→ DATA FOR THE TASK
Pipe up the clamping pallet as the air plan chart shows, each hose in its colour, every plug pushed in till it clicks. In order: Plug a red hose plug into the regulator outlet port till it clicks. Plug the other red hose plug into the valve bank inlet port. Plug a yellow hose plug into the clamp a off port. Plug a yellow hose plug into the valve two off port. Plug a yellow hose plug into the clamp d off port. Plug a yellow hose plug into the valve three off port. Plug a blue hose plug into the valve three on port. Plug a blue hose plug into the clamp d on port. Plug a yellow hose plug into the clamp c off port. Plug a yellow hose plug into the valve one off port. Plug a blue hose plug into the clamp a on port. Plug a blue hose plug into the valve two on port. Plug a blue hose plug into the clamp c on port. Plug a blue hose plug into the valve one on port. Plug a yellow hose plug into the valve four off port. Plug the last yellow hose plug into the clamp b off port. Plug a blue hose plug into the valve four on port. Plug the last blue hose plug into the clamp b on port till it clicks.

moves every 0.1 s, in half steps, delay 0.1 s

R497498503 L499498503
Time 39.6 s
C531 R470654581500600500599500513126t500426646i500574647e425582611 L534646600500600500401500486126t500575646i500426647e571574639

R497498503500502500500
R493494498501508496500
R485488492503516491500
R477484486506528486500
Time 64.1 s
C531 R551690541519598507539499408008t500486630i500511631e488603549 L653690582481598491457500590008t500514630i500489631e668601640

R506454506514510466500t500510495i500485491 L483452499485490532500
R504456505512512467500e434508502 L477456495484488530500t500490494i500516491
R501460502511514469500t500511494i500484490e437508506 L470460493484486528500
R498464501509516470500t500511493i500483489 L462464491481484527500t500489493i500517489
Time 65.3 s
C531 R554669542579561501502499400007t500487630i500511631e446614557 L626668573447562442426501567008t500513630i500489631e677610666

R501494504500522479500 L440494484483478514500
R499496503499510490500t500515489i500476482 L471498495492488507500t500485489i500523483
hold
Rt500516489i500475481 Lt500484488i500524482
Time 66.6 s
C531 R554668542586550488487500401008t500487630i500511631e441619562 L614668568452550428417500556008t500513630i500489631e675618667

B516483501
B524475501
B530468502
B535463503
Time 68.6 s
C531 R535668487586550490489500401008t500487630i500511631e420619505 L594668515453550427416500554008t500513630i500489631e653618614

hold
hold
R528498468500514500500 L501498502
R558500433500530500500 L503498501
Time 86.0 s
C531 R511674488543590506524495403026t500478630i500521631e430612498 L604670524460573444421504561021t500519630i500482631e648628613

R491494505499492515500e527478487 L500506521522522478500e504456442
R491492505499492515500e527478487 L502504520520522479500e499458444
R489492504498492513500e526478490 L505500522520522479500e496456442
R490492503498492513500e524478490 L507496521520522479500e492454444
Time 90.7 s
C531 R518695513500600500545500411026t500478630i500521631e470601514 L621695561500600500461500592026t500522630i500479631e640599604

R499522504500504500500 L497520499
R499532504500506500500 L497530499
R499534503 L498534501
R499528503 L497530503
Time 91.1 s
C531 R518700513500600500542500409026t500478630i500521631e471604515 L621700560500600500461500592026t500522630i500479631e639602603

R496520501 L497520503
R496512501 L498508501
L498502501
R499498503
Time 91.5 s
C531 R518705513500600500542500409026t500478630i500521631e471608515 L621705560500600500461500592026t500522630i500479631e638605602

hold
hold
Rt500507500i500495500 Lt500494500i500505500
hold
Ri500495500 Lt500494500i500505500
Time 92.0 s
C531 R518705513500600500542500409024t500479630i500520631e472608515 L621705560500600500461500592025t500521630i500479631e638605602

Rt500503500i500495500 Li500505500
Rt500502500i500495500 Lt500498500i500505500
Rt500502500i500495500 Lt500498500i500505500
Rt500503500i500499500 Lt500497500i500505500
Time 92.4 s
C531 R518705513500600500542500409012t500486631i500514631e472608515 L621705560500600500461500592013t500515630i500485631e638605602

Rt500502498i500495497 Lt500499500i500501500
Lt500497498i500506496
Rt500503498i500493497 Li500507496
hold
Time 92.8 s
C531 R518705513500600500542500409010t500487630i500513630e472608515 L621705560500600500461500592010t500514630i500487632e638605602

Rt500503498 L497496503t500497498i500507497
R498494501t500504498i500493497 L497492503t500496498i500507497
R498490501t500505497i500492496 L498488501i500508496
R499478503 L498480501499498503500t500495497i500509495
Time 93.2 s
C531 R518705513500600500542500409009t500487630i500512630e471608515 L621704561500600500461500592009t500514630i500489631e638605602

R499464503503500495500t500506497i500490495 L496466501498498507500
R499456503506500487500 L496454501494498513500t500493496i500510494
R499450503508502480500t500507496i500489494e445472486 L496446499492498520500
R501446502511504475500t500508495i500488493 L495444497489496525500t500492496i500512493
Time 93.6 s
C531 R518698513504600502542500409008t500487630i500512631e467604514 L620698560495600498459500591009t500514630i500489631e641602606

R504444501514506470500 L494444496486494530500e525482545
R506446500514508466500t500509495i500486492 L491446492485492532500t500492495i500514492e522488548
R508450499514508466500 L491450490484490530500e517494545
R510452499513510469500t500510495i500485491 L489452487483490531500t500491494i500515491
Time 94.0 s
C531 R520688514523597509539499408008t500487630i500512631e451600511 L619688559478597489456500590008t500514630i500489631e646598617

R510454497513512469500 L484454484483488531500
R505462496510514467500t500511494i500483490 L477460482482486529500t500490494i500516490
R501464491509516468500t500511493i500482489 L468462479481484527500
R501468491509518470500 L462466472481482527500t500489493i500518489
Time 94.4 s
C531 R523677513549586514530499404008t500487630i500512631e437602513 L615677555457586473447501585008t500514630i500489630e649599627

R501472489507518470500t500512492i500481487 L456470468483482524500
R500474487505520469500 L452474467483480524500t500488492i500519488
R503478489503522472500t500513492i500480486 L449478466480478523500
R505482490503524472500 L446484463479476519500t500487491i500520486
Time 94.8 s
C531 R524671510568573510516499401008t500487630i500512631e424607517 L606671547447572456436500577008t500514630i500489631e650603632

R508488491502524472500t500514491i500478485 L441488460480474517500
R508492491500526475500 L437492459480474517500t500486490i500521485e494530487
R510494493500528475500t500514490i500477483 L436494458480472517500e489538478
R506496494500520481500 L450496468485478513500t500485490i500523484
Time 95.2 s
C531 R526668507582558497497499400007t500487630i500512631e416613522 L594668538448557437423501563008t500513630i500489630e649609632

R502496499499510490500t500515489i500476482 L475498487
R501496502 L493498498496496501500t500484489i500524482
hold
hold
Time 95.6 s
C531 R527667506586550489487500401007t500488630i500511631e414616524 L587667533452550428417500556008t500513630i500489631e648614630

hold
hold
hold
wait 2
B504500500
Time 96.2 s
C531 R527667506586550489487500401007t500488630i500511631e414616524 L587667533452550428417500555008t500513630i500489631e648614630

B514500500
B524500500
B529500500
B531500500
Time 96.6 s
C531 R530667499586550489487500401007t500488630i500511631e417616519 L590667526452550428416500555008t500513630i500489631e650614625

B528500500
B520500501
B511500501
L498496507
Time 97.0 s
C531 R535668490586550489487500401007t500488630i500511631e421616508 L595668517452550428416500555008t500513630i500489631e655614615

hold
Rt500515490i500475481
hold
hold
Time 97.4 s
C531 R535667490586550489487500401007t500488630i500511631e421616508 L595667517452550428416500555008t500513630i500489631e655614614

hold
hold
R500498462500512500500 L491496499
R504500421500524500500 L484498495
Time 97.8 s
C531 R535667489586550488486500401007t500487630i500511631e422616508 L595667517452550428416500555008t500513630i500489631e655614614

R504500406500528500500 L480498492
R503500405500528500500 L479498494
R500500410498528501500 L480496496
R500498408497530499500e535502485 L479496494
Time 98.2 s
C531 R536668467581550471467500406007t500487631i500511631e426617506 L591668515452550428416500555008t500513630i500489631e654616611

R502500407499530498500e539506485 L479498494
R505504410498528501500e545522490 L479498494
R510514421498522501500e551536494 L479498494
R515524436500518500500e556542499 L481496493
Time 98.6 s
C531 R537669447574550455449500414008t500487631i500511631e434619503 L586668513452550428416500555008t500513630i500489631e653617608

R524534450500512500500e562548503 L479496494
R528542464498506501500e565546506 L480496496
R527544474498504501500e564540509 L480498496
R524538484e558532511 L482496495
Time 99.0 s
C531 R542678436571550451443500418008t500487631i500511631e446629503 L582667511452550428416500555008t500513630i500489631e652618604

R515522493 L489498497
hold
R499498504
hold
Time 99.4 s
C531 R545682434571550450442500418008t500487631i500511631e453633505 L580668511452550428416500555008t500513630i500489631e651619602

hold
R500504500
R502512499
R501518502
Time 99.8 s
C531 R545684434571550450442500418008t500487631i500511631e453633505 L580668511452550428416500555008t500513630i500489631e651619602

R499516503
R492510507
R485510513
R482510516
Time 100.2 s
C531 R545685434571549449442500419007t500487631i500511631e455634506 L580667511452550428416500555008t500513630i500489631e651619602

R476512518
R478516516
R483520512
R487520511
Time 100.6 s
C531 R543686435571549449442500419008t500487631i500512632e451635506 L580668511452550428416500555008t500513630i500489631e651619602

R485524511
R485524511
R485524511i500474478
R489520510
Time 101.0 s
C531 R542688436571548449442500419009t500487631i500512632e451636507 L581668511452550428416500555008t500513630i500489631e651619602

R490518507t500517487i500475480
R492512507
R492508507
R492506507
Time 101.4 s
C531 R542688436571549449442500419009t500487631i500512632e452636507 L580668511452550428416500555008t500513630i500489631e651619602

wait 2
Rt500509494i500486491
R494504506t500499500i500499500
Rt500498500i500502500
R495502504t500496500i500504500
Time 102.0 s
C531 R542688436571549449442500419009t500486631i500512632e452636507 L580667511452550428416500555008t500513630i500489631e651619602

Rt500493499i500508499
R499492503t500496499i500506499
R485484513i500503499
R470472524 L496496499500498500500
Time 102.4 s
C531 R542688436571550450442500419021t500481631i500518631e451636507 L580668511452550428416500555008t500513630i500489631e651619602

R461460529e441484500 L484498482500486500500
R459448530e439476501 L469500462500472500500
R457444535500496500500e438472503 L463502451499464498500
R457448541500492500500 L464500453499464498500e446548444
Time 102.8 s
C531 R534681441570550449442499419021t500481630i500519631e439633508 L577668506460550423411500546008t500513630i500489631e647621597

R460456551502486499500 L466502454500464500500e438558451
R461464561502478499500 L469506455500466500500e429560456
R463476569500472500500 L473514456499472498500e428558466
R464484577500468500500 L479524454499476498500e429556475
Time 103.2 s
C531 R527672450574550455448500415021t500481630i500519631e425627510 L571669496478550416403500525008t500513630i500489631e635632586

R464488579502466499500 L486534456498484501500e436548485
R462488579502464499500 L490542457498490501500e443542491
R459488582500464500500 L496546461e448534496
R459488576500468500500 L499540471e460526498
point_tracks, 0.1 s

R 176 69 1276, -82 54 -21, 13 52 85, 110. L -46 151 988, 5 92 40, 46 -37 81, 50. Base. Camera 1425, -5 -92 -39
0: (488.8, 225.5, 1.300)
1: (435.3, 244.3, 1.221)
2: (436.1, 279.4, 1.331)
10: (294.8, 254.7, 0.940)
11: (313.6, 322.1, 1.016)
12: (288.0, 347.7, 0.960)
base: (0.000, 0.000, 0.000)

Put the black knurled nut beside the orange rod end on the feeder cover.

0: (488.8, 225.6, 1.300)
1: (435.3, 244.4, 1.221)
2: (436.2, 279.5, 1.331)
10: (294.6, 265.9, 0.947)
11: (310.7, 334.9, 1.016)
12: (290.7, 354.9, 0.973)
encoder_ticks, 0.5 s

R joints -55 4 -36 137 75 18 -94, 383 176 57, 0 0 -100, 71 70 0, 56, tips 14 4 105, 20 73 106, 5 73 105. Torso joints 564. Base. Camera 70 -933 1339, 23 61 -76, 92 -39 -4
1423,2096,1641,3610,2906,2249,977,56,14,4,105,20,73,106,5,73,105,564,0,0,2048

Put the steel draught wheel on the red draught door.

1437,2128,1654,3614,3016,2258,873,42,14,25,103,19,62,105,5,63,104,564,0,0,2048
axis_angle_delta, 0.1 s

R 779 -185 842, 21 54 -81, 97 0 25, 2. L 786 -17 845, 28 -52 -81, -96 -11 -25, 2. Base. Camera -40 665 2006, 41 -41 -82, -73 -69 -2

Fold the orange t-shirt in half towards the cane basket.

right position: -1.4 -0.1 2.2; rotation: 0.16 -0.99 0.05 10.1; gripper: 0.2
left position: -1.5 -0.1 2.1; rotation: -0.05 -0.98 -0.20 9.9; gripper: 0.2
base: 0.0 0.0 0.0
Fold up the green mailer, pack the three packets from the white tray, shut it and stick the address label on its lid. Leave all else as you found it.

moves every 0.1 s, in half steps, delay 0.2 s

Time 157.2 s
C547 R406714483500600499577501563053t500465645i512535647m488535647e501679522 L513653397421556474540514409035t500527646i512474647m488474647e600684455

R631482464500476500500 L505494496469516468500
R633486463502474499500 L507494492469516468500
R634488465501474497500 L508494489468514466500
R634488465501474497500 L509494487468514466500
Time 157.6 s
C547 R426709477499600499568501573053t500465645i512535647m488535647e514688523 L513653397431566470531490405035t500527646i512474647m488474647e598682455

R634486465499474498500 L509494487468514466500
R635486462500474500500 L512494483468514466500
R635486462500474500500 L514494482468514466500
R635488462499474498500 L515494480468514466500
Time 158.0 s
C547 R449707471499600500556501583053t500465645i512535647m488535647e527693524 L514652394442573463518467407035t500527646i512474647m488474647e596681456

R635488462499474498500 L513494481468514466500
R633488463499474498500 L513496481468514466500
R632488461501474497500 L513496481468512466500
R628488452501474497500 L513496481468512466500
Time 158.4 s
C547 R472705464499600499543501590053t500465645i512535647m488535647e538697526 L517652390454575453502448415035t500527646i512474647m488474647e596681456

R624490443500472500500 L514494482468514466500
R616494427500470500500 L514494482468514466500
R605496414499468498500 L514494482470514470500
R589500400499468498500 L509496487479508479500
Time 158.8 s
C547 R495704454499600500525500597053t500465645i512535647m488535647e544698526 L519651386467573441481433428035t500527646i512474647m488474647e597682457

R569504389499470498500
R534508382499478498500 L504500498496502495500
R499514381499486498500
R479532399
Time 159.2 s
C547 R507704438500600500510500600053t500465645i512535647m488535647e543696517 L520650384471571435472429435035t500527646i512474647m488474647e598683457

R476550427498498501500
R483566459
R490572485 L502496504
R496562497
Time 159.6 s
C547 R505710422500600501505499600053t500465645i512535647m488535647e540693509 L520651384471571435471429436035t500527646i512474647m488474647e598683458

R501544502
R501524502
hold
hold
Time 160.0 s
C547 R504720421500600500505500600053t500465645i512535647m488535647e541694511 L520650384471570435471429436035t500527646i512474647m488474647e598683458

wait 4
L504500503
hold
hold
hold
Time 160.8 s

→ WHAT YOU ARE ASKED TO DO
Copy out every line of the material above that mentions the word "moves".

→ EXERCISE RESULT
moves every 0.1 s, in half steps, delay 0.1 s
moves every 0.1 s, in half steps, delay 0.2 s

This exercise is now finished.